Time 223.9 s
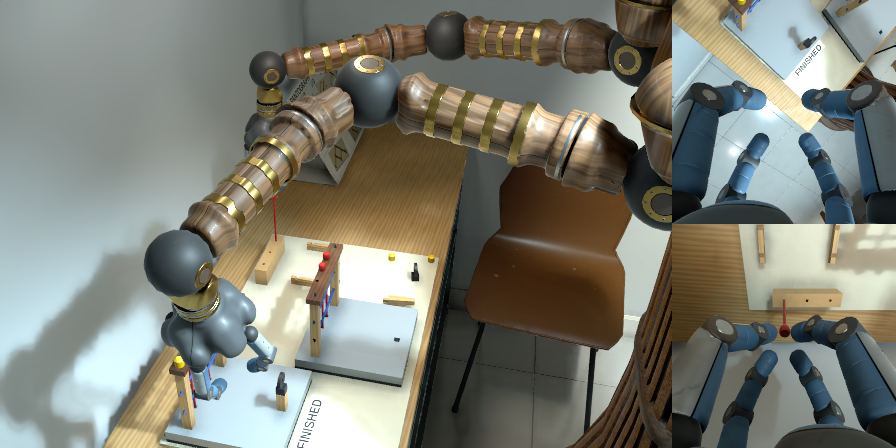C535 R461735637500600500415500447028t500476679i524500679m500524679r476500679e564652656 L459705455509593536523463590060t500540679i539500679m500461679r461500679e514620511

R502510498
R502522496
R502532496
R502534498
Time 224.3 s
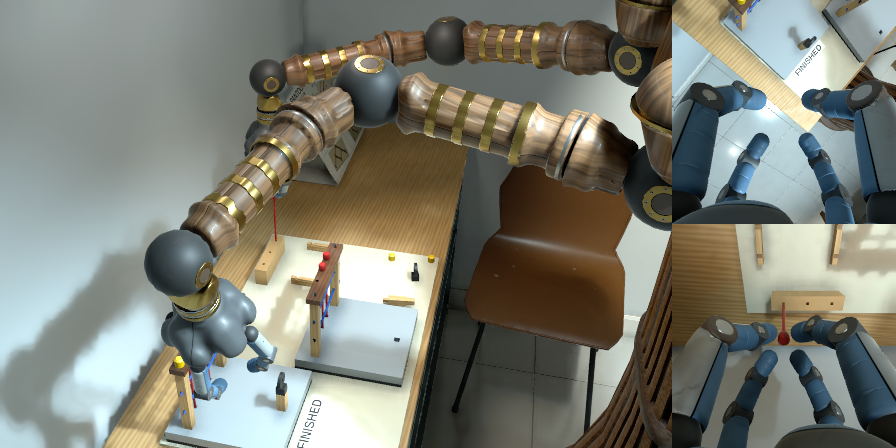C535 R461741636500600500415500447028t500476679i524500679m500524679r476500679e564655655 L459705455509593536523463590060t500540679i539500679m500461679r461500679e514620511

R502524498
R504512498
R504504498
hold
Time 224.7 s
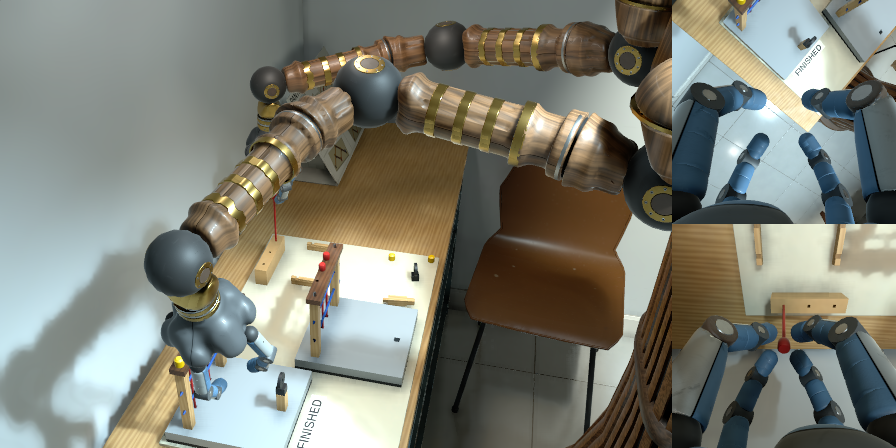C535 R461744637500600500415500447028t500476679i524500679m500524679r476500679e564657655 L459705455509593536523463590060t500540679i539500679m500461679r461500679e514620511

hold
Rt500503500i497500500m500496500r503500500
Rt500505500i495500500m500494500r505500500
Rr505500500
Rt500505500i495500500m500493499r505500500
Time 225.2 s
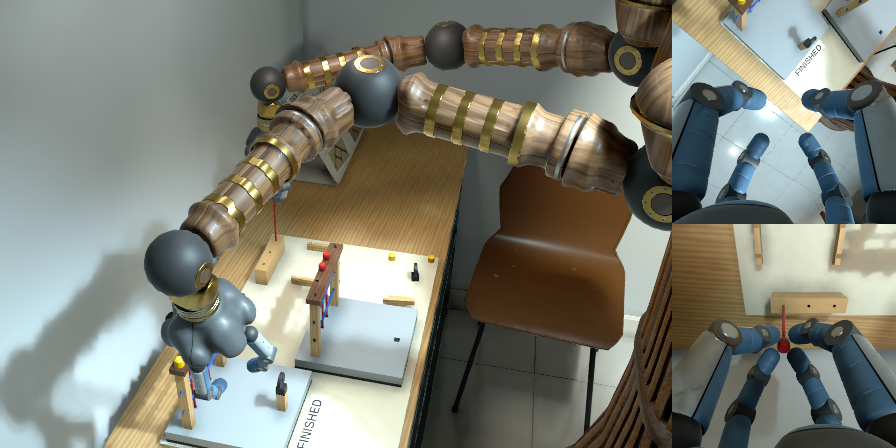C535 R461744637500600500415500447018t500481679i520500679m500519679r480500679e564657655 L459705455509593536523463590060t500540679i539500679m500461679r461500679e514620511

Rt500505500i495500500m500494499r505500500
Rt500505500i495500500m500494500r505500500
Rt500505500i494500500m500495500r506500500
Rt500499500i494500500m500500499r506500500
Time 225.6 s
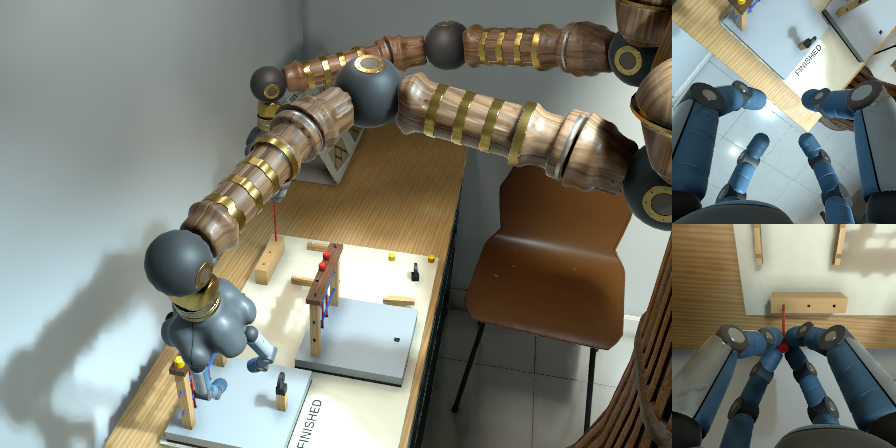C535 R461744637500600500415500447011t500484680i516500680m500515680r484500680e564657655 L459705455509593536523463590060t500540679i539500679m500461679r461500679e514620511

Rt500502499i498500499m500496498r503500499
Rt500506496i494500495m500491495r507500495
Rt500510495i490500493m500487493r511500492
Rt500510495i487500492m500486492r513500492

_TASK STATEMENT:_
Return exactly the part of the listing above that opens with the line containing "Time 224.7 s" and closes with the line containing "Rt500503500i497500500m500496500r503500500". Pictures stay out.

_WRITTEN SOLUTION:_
Time 224.7 s
C535 R461744637500600500415500447028t500476679i524500679m500524679r476500679e564657655 L459705455509593536523463590060t500540679i539500679m500461679r461500679e514620511

hold
Rt500503500i497500500m500496500r503500500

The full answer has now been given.